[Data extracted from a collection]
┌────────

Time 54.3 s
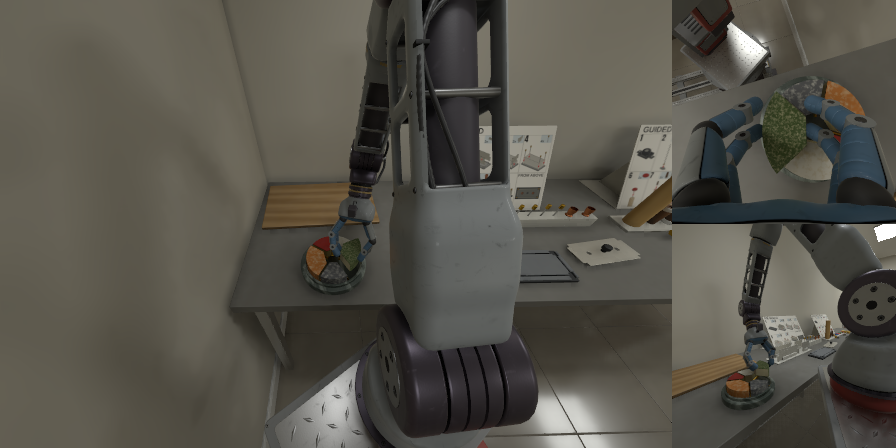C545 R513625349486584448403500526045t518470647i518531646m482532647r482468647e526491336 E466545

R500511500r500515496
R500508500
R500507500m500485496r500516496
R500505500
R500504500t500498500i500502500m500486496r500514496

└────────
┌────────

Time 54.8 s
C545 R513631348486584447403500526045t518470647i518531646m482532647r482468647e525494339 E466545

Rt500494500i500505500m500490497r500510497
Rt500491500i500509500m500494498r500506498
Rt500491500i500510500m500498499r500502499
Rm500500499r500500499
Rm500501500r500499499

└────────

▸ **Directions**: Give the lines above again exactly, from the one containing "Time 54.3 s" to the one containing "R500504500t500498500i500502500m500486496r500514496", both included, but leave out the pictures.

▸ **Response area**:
Time 54.3 s
C545 R513625349486584448403500526045t518470647i518531646m482532647r482468647e526491336 E466545

R500511500r500515496
R500508500
R500507500m500485496r500516496
R500505500
R500504500t500498500i500502500m500486496r500514496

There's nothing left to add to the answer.